I’ve been off and on in love
with my roommate since the
day she moved in. November
rain, the red-bricked road,
I look out my window–
no cars on the side
of the street I parked on.
I scramble from my room,
her boyfriend in the hallway,
and I yell street cleaning!
His eyes bug up
and we race down
stairs to beat the tow
trucks but I open the door
to see cars parked around mine.
I tell him I’m going anyway
to check the signs
which I do in my blue
flip-flops, waddling out into
wet grass to find
next week’s the sweeping–
and don’t we always
wait yet another week
to cleanse ourselves of what
we fear we don’t need?
A bad job
or incompatible lover.
For months they have fought
about necessary changes
neither of them will make,
and just last week
she told me
the cycle of her life
goes in years by threes.
The job, the lover,
the house, the dust.
There’s a chill.

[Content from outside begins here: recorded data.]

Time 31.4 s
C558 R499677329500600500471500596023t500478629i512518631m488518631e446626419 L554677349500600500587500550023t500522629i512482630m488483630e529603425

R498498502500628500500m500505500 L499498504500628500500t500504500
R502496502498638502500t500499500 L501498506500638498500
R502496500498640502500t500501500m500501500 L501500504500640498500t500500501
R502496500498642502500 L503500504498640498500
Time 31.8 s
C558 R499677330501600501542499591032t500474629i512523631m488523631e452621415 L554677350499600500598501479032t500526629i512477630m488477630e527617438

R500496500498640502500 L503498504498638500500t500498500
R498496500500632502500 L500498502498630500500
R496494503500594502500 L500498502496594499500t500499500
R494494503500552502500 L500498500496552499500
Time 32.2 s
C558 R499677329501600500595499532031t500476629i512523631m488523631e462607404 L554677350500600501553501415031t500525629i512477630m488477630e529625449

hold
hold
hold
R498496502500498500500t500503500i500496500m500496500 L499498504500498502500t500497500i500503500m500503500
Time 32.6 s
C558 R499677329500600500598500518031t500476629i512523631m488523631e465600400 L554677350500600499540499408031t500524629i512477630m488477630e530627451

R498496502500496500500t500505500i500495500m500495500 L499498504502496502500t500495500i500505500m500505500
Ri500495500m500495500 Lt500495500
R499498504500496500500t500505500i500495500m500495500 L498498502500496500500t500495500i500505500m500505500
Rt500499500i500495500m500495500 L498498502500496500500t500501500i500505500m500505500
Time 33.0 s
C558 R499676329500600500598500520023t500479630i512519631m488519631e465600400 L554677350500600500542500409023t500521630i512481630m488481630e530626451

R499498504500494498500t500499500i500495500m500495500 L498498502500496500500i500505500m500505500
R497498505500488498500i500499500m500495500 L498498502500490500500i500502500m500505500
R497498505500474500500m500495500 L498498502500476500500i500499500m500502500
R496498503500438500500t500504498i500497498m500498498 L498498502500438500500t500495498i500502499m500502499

I’m not wearing
a jacket, so I go back inside
and tell him it’s next week
but he’s known this for weeks.

 

(originally published in Columbia Journal Online, Winter 2018)

Crickets

On the back patio, a cricket chirps beneath
the dirt of graying leaves– September’s chill.
Most days, dust becomes the clouds, this habit
of years knowing you, gone. The blue crickets
strum the cold death of summer– violins. I walk
the perimeter of fence to hear your heartbeat,
shrill– a shiver in the search for permanence.
Childhood: the crickets cry. A car door slams.
Footsteps twist through the crackle of leaves.
The old house hides the light, dips me in
worry: when crickets stop, ashes become
wind– the hymn. The lament of sparrows,
the creak of a gate, the thrum of a plane.
The unbearable passing of another year.

 

(originally published in Furtive Dalliance, Winter 2018)

Horoscope – May 13, 2017

Expect your love life
to take a dramatic turn
for the better, Taurus.

Consider power steering:
without it, those daunting
curves down the Pacific Coast

can lead to rock wall
or fence or ocean.
When you drove to Philadelphia

without power steering
for the Black Swan premiere,
you didn’t trust your friends

to steer your Taurus. When
you sold it, the red-faced
salesman strained a sweat

steering it mere meters
into wide-open lot.
He asked how do you drive

this dangerous piece of shit?
You answered I am more self-
confident than I have been

in a long time. Today, you
charged down the staircase
wearing a pink polo your

romantic partner said she
wanted to punch you in
the face for. It’s no wonder

she reacts to you
in a positive way when you
change. Make the most of this

opportunity. Walk dirt
roads drunk on Hennessy
with the movement of stars.

 

(originally published in Construction, Spring 2018)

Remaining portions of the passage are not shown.